I like shopping at the Gap, Urban Outfitters, Levi’s, and occasionally Abercrombie & Fitch. Call me materialistic but I like items that have brand names and they are usually the items that cost more. I am not rich, far from it actually and even though my parents taught me the value of a dollar I will still spend $300 on a Coach wallet if I like it. Money, as useful as it is, will not make me happy unless I am reaping its benefits. It is the way I have always lived my life. I indulge, and do not allow myself to be restricted when the money is available.
I remember a day, back in high school, when I was casually walking around New York City with my then best friend. We walked into the Gap for a moment because I wanted to buy myself a long sleeved shirt. It was a plain black cotton and I paid $15 for it. Frankly, I did not care. I liked the shirt, wanted the shirt, had the money for the shirt logically I bought the shirt. As we walked out of the store my then best friend turned to me and said “You won’t be able to shop at the Gap when you’re in college. You’ll be a broke college kid. Maybe you should stop spending the way you do.”
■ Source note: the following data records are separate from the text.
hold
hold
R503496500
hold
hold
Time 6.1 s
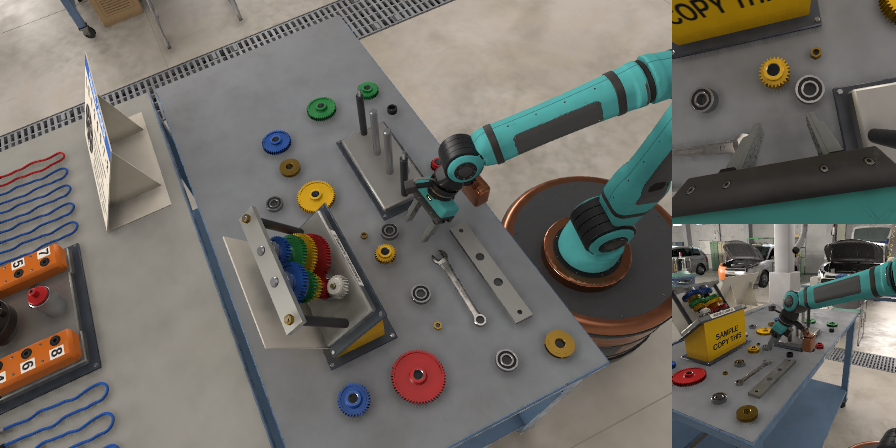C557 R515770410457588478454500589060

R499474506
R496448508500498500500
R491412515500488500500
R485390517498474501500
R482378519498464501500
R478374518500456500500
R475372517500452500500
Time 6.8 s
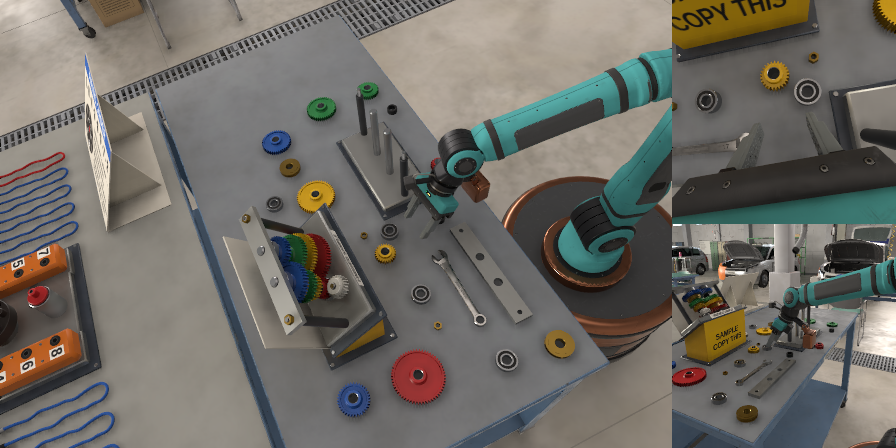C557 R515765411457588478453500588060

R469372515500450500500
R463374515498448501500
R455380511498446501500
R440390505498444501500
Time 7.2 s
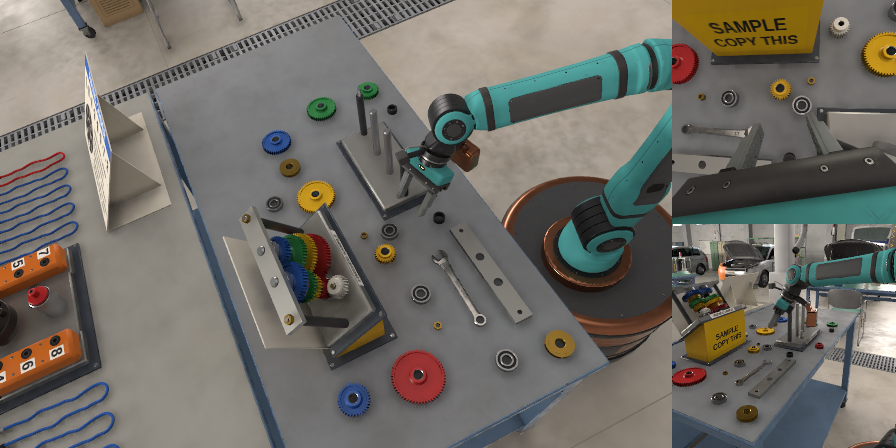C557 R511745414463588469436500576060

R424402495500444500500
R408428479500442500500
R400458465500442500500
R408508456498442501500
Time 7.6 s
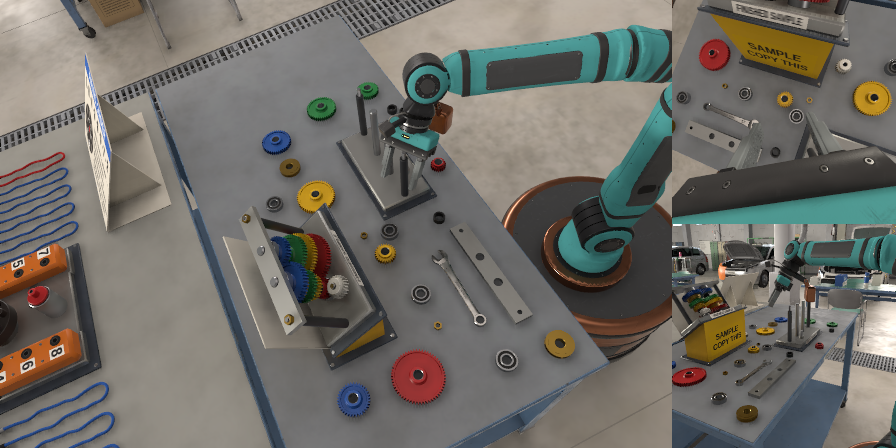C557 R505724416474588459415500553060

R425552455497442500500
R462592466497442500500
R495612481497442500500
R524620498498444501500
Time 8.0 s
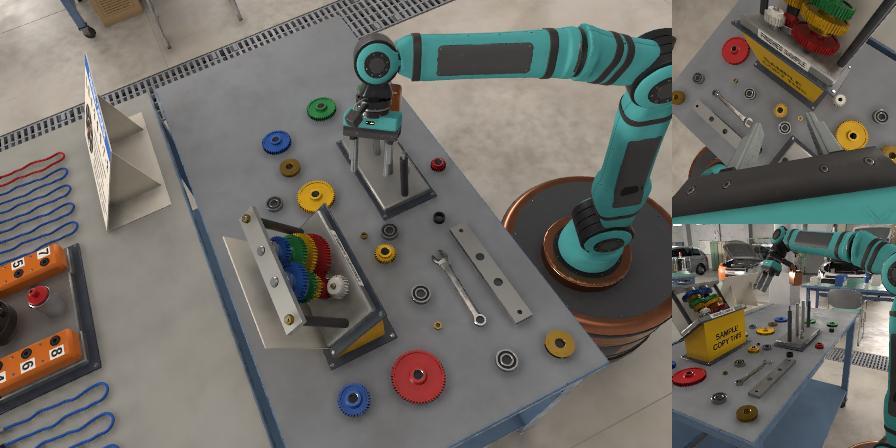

I find it funny to think back on that moment because I find that I am still able to shop at the Gap, and actually I spend far more now than I did then. And sure, I am a “broke college kid” but I am a broke college kid that knows when to save and when to spend. I believe her comment came out of her own issues with money and a tinge of jealousy because my parents would give me an allowance despite the hardship. It was like the moment when I told her I wanted to go to Victoria’s Secret to buy a pair of underwear and she responded with “You’re going to pay that much for a pair of underwear?” before turning around and buying multiple bras at the previously mentioned store.
Amazing, the things you come to realize when you think back.